Membrane phospholipids, such as phosphatidylcholine (lecithin) and phosphatidylethanolamine (cephalin), consist of two long, nonpolar (hydrophobic) hydrocarbon chains linked to a charged (hydrophilic) head group. Cholesterol is also a constituent of cell membranes. Within the membrane, phospholipids are most stable when organized into a double layer with their hydrophobic (nonpolar) chains directed toward the center of the membrane and their hydrophilic (charged) heads directed outward (Figure 2–1). Cholesterol breaks up the close packing of the phospholipid long chains, and this disruption makes the membrane more fluid. The cell controls the fluidity of the membranes through the amount of cholesterol present. The lipid composition of each half of the bilayer is different. For example, in red blood cells (erythrocytes), phosphatidylcholine and sphingomyelin are more abundant in the outer half of the membrane, whereas phosphatidylserine and phosphatidylethanolamine are more concentrated in the inner half. Some of the lipids, known as glycolipids, possess oligosaccharide chains that extend outward from the surface of the cell membrane and thus contribute to lipid asymmetry (Figures 2–3A and 2–4).

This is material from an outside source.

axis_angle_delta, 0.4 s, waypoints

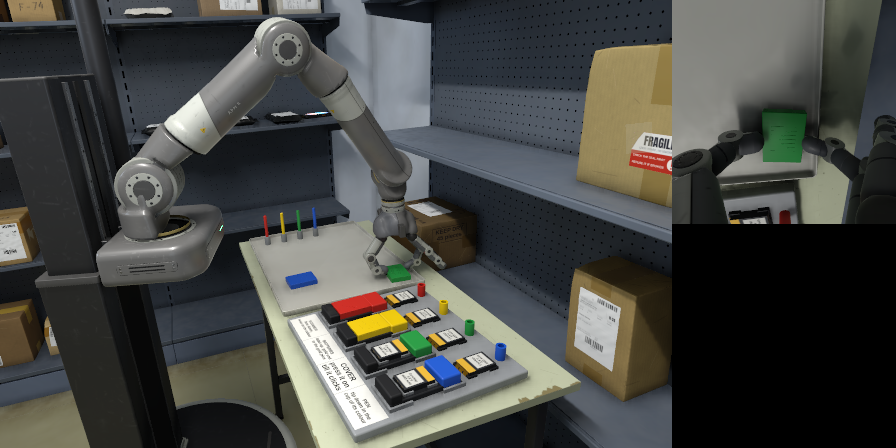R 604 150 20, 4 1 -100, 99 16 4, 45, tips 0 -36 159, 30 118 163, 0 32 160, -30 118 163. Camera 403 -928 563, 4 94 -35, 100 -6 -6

A: The fluid mosaic model of membrane structure. The membrane consists of a phospholipid double layer with proteins inserted in it (integral proteins) or bound to the cytoplasmic surface (peripheral proteins). Integral membrane proteins are firmly embedded in the lipid layers. Some of these proteins completely span the bilayer and are called transmembrane proteins, whereas others are embedded in either the outer or inner leaflet of the lipid bilayer. The dotted line in the integral membrane protein is the region where hydrophobic amino acids interact with the hydrophobic portions of the membrane. Many of the proteins and lipids have externally exposed oligosaccharide chains. B: Membrane cleavage occurs when a cell is frozen and fractured (cryofracture). Most of the membrane particles (1) are proteins or aggregates of proteins that remain attached to the half of the membrane adjacent to the cytoplasm (P, or protoplasmic, face of the membrane). Fewer particles are found attached to the outer half of the membrane (E, or extracellular, face). For every protein particle that bulges on one surface, a corresponding depression (2) appears in the opposite surface. Membrane splitting occurs along the line of weakness formed by the fatty acid tails of membrane phospholipids, since only weak hydrophobic interactions bind the halves of the membrane along this line. (Modified and reproduced, with permission, from Krstíc RV: Ultrastructure of the Mammalian Cell. Springer-Verlag, 1979.)